With NSCD, the behavior of res_loop is still the same. It won't query new nameserver until res_close() and res_init() are called.

Domain : hat.com
A records : 
	hat.com.		1M IN A		192.168.122.203 
MX records : 
	hat.com.		1M IN MX	5 hat.com.
NS records : 
	hat.com.		1M IN NS	hat.com. 

------ res_close() & res_init() called ------

Domain : hat.com
A records : 
	hat.com.		1M IN A		192.168.122.204 
MX records : 
	hat.com.		1M IN MX	5 hat.com.
NS records : 
	hat.com.		1M IN NS	hat.com.

From strace, we can see /etc/resolv.conf would be re-read when res_init() is called.
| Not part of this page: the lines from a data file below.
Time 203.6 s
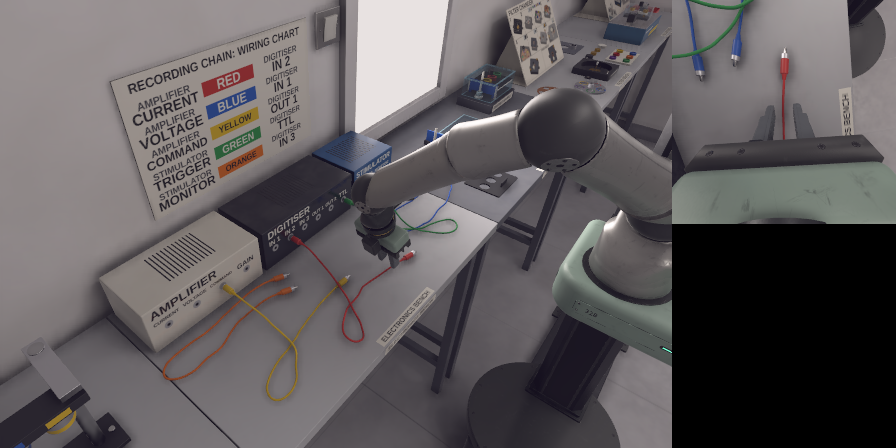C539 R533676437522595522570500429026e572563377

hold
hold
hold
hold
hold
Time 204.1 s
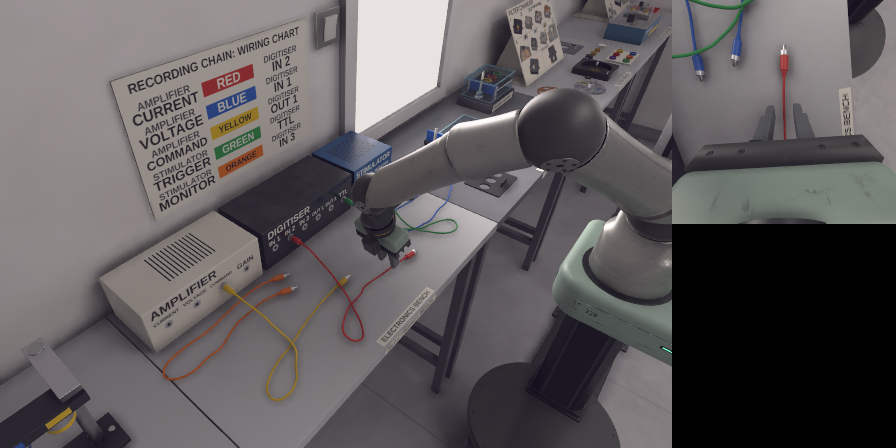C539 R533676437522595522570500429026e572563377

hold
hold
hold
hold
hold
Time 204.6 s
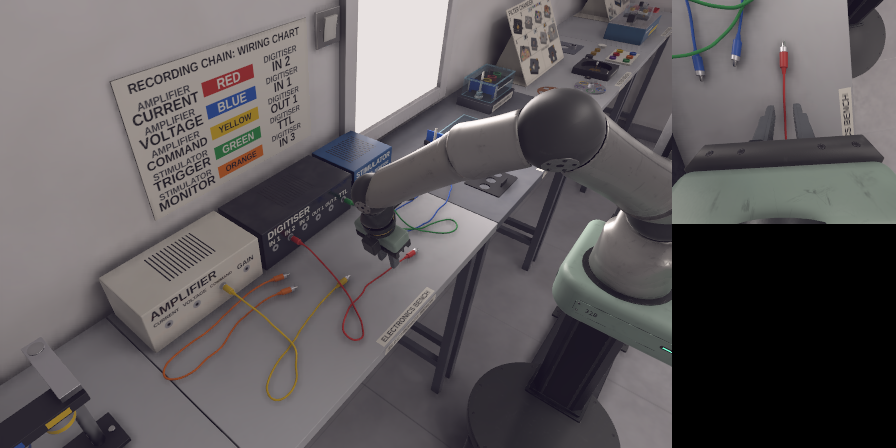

open("/etc/resolv.conf", O_RDONLY)      = 3
......
close(3)                                = 0
write(1, "------ res_close() & res_init() "..., 46) = 46

Sendmail case

Though sendmail is using res_*(), but it has different behavior. I could not find out the reason at the moment. (Maybe there's some caching mechanism).
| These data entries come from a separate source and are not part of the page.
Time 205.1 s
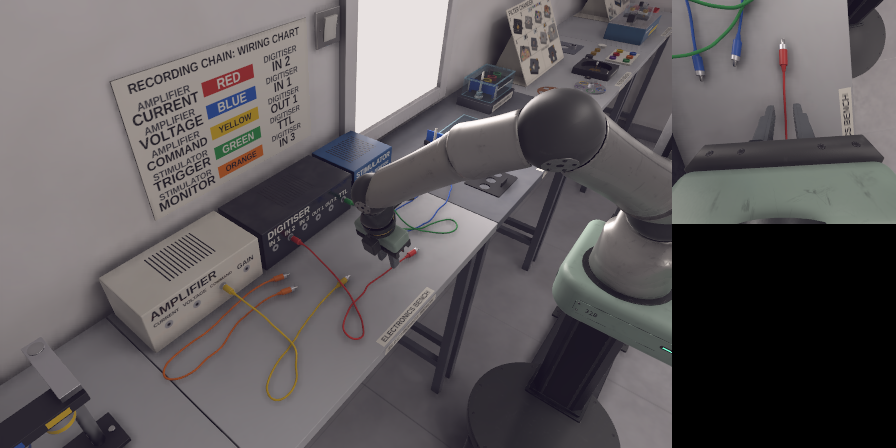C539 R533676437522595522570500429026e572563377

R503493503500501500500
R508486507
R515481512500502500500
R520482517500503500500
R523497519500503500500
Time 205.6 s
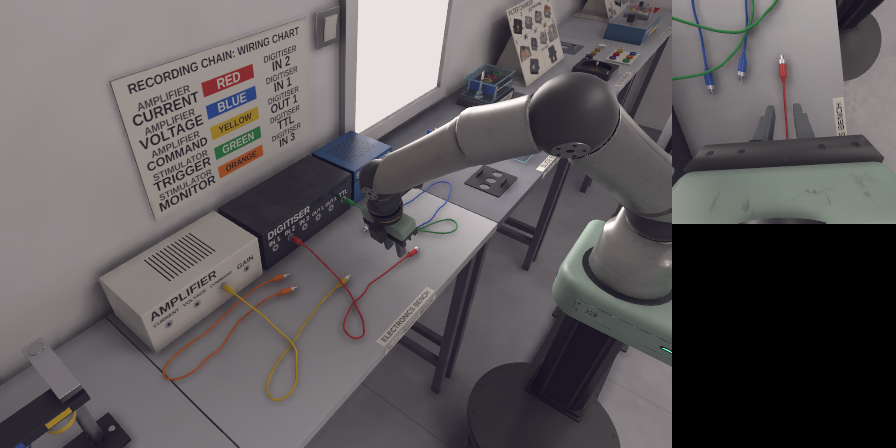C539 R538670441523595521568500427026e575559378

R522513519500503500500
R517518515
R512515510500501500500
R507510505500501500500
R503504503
Test 1: RHEL5.4 + sendmail + NSCD disabled
Result: Need to restart sendmail to query new resolver.

Test 2: RHEL5.4 + sendmail + NSCD enabled
Result: Even restart sendmail, sendmail would not query the new resolver.

Test 3: RHEL6.8 + sendmail + NSCD disabled
Result: Restart sendmail and sendmail would query new resolver.

Test 4: RHEL6.8 + sendmail + NSCD enabled
Result: No need to restart sendmail and sendmail would query new resolver.